While it is clear enough to me that case makes sense, it seems really weird that we basically treat every other operation, including everything done by async jobs as though it'll all just be fine.

It's Not Fine

Proposed actions

We should review everything that happens inside the aperture of async jobs and make sure each operation has the correct flavor(s) of locking applied. I don't expect to resolve the active-fedora transactionality issue, but we can definitely improve our logic.

jcoyne commented 7 years ago

ActiveFedora objects are locked using etags using the OptimisticLockValidator. You suggested we should just use ActiveRecord's optimistic locking, but that's not an option given that these are ActiviveFedora objects.
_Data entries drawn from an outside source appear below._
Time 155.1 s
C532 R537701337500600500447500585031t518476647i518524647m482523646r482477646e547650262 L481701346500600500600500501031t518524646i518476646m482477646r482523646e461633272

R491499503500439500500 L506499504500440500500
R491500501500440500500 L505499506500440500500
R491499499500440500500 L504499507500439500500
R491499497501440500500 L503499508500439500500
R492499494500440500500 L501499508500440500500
The locking you pointed to in CC, could be good to add here, but if I recall correctly that was only required when adding multiple Files per FileSet as UCSB is doing here: https://github.com/curationexperts/alexandria/blob/7e6dfafefb2cd9bc17aa956208e8a86495e5b1eb/app/models/file_set.rb#L5

The Redis lock is used when we need a global lock on a particular object. Specifically when we are appending to the end of a linked list. This is how FileSets are stored under a work, if we didn't lock they could be added as a tree instead of a linked list.

atz commented 7 years ago

@jcoyne: I didn't recommend using AR optimistic locking, I characterized the optimistic locking we do use as non-AR. You restate several other things I described, including existing limitations, but it is unclear why. Are you saying:

That is the point of this issue. My interpretation is "none of the above".

Needing a global lock for an object is true for any write operation in a parallelized context. If attaching a fileset to a work is important enough, why wouldn't other operations be also? Are you saying that is the only place we have a linked list in play?
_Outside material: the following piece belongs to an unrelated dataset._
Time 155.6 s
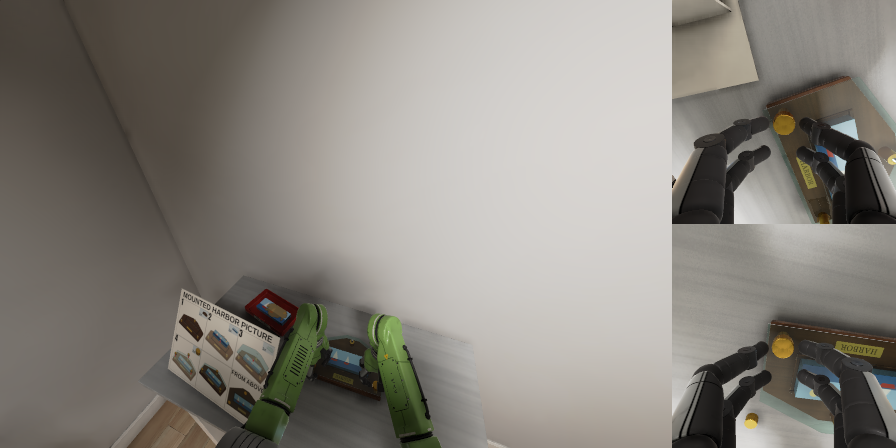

I see CreateWorkJob uses Hyrax::CurationConcern.actor, which includes OptimisticLockValidator. Hyrax::WorksControllerBehavior uses it too. But I don't see where any other jobs or controllers use the same thing. For whatever reason, we have separate file_set_create_actor and file_set_update_actor that ignore the user/Engine-configured actor_factory and thereby don't get the locking. We have several different approaches that don't work together and none even claims to solve the whole problem.